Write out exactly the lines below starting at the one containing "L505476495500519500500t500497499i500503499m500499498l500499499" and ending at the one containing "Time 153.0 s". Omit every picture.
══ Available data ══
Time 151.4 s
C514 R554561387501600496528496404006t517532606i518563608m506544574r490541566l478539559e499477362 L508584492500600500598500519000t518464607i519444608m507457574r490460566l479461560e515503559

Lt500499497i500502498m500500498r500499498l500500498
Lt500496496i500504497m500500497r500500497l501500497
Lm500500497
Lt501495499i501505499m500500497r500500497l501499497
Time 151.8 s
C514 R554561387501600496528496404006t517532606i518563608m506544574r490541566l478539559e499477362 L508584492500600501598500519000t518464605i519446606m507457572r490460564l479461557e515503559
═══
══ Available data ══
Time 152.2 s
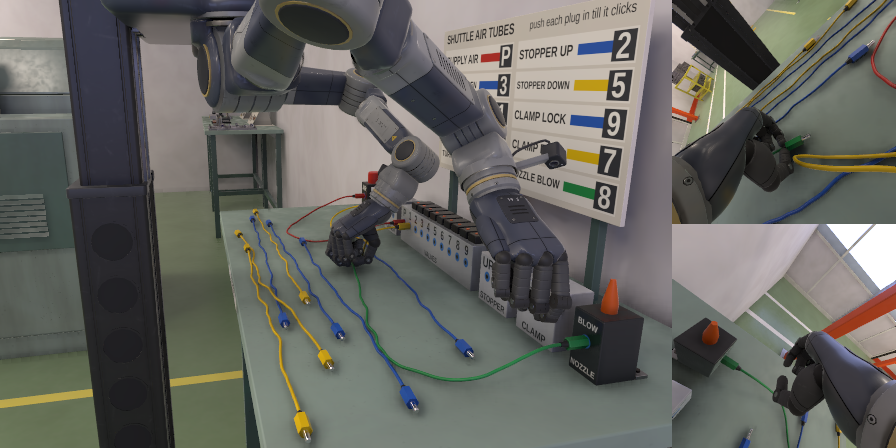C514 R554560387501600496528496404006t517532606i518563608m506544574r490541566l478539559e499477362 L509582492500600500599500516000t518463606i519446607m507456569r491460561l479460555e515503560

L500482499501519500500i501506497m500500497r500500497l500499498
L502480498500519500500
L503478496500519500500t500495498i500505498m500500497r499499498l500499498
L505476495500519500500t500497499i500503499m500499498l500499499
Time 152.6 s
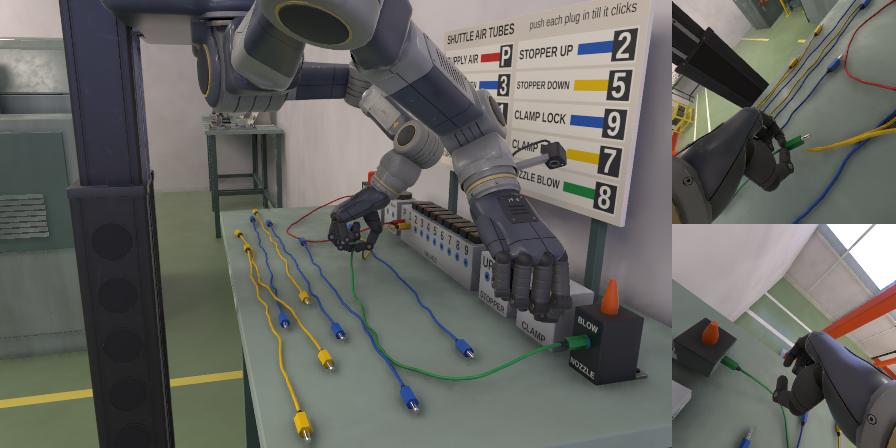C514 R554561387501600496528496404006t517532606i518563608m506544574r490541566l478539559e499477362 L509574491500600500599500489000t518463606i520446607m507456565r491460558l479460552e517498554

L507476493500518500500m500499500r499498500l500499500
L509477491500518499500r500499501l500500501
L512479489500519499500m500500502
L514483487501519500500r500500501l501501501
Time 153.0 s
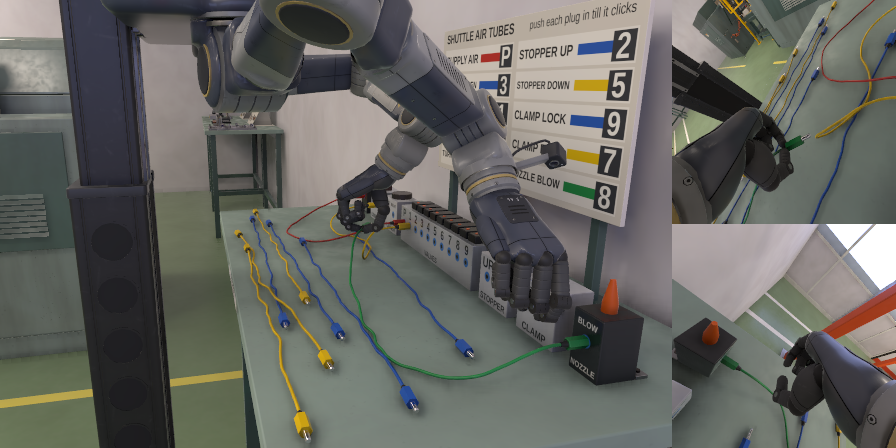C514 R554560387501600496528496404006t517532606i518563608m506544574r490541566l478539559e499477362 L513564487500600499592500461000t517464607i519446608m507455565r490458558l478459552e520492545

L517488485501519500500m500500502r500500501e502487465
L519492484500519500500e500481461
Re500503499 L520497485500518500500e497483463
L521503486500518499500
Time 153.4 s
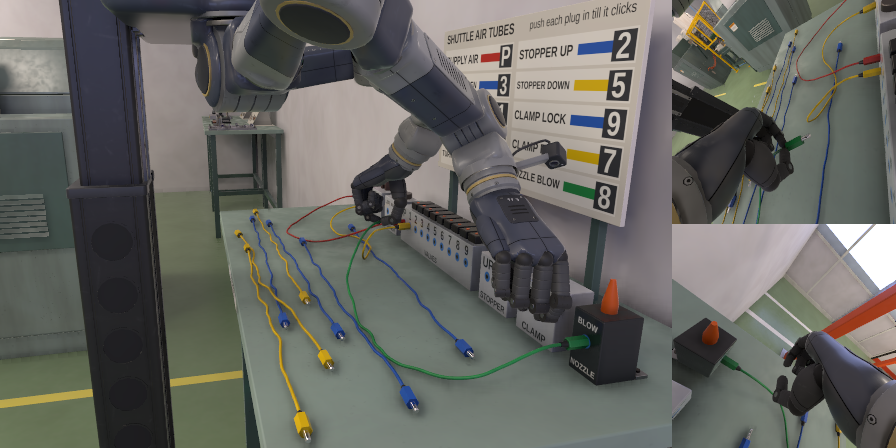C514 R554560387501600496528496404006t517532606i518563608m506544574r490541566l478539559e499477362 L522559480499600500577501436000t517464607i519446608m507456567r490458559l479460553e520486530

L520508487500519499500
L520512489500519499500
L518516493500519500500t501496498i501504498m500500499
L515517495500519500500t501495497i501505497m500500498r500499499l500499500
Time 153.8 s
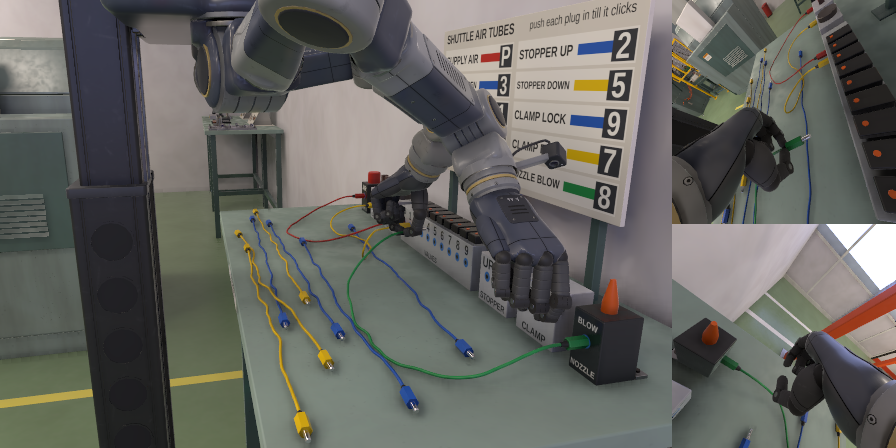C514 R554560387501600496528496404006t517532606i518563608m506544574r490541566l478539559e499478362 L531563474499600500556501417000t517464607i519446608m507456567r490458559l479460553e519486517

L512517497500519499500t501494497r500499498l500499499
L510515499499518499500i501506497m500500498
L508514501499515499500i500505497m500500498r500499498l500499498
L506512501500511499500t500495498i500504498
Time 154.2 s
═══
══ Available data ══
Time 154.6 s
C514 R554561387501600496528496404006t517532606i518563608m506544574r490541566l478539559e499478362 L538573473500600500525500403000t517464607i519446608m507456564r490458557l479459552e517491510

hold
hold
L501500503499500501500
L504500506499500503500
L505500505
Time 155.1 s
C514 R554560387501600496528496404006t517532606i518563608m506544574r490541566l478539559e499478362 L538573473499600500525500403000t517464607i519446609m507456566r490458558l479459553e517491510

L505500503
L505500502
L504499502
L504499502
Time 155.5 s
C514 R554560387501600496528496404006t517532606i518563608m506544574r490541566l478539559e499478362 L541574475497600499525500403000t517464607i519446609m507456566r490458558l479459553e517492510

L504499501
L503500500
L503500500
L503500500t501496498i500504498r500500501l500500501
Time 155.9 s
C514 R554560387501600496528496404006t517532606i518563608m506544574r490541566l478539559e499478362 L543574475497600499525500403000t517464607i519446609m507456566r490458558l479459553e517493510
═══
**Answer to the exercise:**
L505476495500519500500t500497499i500503499m500499498l500499499
Time 152.6 s
C514 R554561387501600496528496404006t517532606i518563608m506544574r490541566l478539559e499477362 L509574491500600500599500489000t518463606i520446607m507456565r491460558l479460552e517498554

L507476493500518500500m500499500r499498500l500499500
L509477491500518499500r500499501l500500501
L512479489500519499500m500500502
L514483487501519500500r500500501l501501501
Time 153.0 s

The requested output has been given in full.